There was criticism of the American system of electing senators. I remind the Prime Minister that he is opposed to electing senators at all in this country.
He was praising democratic political parties and keeping them open, while the aspirant to his own leadership restricts membership sales in his own political party.
This is a party that talks about cleaning up the nomination process, making it more open for nominations and for elections, when the Prime Minister regularly appoints candidates in winnable ridings for his party.
The biggest hypocrisy today is to talk about democracy and the importance of this institution, when only a half an hour ago the Prime Minister and his successor stood in the House to vote against the requirement that they come here and get a mandate for war, that they face this House before sending our soldiers to face war.
The Canadian Alliance, unlike the Liberal Party, has long been a proponent of real democratic reform. We have proposed over the years substantial reforms to how we do business in the House.
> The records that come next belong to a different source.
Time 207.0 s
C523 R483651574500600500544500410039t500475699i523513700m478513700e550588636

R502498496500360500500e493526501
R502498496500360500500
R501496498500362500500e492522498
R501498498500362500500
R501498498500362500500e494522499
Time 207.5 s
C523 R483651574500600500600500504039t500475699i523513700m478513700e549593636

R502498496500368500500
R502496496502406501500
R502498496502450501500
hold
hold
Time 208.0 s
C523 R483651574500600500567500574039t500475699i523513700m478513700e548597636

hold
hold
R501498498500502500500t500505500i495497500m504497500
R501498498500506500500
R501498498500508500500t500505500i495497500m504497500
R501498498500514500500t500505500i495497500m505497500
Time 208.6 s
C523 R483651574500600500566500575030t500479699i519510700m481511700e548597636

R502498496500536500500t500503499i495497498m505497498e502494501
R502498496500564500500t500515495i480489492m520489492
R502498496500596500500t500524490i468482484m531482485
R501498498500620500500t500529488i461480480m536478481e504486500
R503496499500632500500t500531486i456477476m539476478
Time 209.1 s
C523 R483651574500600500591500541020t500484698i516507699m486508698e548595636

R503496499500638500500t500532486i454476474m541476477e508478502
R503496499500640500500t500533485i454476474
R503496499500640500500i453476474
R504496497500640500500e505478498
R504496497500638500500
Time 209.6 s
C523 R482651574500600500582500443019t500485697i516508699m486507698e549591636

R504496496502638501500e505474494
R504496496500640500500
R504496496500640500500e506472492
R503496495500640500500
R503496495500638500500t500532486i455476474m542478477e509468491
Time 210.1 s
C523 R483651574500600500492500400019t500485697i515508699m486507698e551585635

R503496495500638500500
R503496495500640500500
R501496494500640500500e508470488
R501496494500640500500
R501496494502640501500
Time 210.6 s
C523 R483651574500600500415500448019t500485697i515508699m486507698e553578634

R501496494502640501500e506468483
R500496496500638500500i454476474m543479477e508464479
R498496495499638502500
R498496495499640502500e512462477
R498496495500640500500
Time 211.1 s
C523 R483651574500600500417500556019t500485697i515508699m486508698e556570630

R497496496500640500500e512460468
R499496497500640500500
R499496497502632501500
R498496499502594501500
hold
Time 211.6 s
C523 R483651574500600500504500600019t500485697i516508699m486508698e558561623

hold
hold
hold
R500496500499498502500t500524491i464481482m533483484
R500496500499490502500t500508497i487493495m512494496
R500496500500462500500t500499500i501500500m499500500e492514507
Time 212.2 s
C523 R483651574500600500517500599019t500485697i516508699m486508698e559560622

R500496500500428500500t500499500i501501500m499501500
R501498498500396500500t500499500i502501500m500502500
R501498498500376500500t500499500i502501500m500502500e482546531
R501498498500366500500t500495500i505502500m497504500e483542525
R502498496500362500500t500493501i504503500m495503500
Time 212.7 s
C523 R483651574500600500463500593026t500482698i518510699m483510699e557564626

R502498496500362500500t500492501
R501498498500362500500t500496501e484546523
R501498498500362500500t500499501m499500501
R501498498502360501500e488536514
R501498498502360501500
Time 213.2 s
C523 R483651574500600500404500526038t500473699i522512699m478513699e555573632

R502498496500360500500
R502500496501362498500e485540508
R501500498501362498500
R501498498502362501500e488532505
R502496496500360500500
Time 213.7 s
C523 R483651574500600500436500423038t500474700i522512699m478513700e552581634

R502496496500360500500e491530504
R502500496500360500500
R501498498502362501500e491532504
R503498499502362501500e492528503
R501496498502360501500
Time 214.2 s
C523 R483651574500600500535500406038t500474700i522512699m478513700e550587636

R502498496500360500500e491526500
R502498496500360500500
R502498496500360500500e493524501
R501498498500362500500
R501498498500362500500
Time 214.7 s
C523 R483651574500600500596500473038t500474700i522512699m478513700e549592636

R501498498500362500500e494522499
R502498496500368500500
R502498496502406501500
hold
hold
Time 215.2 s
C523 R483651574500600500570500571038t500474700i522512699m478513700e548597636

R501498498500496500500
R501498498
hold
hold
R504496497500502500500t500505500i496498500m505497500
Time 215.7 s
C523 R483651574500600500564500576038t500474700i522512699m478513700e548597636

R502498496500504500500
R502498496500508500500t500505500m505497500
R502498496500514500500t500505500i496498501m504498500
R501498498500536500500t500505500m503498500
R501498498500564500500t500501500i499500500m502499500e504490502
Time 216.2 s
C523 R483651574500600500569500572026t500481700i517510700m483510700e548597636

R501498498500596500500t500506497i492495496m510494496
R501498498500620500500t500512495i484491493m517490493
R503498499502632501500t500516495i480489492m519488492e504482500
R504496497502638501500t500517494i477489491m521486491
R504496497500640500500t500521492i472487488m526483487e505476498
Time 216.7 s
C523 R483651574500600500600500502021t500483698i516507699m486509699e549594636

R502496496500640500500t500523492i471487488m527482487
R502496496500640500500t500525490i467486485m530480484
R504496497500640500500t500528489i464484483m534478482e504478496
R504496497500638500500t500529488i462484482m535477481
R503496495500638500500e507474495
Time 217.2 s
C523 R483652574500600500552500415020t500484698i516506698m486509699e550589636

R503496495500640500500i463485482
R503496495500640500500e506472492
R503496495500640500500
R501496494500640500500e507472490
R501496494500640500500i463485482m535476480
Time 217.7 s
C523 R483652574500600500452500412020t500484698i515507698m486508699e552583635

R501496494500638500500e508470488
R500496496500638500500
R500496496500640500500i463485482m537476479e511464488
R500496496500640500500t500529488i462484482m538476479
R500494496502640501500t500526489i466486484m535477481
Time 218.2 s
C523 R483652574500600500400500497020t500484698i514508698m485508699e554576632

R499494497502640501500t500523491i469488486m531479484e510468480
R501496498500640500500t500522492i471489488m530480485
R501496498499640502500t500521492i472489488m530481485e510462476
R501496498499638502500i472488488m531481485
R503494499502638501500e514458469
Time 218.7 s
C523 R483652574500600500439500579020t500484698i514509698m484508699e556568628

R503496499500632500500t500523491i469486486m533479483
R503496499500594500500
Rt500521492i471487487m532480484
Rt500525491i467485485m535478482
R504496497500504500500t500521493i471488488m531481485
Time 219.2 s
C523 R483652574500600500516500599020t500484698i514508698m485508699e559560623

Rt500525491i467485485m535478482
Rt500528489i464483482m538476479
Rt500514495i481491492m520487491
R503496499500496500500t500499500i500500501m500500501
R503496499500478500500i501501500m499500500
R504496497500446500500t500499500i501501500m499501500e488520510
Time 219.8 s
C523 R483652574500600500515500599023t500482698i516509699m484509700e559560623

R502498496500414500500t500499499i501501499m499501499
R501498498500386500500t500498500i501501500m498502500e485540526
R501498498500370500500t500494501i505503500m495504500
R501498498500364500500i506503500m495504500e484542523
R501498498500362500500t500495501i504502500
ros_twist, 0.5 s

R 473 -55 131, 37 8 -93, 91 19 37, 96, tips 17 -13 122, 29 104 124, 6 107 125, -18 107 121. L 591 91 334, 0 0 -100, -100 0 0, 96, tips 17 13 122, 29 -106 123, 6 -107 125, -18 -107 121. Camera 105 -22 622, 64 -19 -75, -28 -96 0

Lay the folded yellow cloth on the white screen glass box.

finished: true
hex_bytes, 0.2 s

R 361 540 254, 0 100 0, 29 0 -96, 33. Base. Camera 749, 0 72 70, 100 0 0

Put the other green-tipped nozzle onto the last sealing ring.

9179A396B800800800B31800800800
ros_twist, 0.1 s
Our previous House leader, the member for West Vancouver—Sunshine Coast, and the member for Fraser Valley before him, tabled documents “Building Trust” and “Building Trust II” that have made important proposals for how we can actually bring democracy to the House of Commons.
Of course our party has been at the forefront for a very long time in urging reform of the Senate, and not just elections, but comprehensive reform to make it a democratic and effective institution. We have stood to bring about in this country an effective system of direct democracy to enhance the voice of average Canadians, not once every four years, but all the time.
Obviously with this kind of history, our party is very interested in real measures that would avoid or lessen undue influence from the large donations of corporations, unions, associations or individuals. It is obviously something that we would be interested in.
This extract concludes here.